Isabella’s acts of generosity are still quoted with admiration at the
royal palace of Madrid by those who served her as Queen.
Four hundred girls owed their marriage dots to Isabella, and it
was the fathers of these four hundred royally endowed brides who
treacherously worked for her expulsion.
One day, hearing the story of the penury of a clever man of
letters, Isabella commanded 20,000 francs to be sent to him. The
administrator of her finances, thinking the Queen could hardly know
how much money this sum represented, had twenty notes of 1,000
francs each changed into small money, and put out on a table by
which she had to pass.
“What is all this money for?” asked Isabella, when she saw it
spread out to view.
“It is the money for the man of letters, and this shows Your
Majesty how large is the sum of 20,000 francs.”
“So much the better,” was the prompt reply; and the courtier saw
it was not by proving the amount of the boon that he could check his
Sovereign in her generous actions.
A Court official at Madrid, who has been sixty years in office at
the palace, told me he often saw Isabella take off her bracelets, and
give them to the beggars who pressed upon her as she crossed the
courtyard of the royal domain.
“And who could help loving her?” said the old courtier, with tears
in his eyes; “I know I could not.”
Caught in the darkness of ignorance and intrigue, Isabella was
naturally enraged at the revolution.
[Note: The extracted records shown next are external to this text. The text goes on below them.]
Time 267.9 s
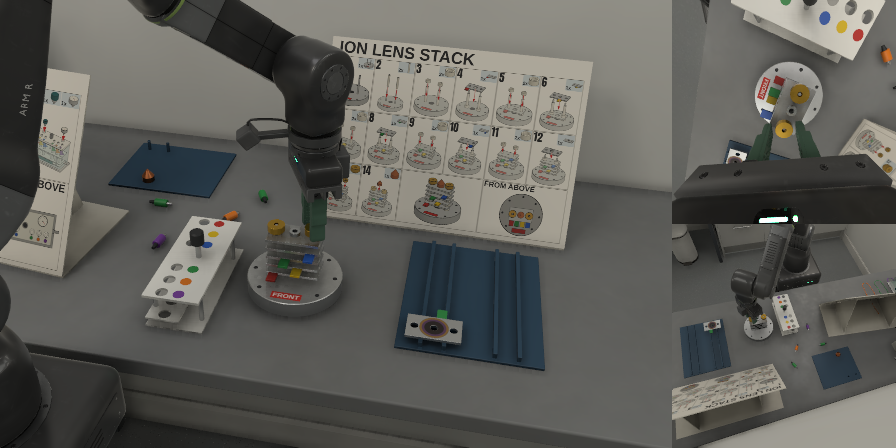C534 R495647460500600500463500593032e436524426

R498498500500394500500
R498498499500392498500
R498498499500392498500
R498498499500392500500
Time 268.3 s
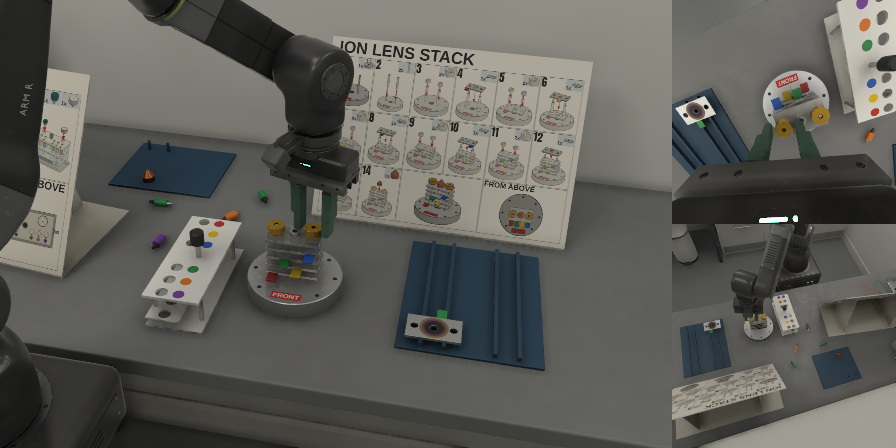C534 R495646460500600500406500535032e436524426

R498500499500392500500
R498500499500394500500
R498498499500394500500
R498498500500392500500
When her son Alfonso was
nearly made captive by the Carlists at Lucar, she said: “I would
rather my Alfonso be a prisoner of the Carlists than a captive of the
revolutionists.”
Isabella had a faithful friend in the Marquis of Grizalba, and he
said to Croze:[18]
“It is the loss of faith which causes our woes; the charm of death
has been destroyed with the hope of a hereafter. But Spain will die
like a gentleman.”
[18] The author of “La Vie intime d’Alfonse XIII.”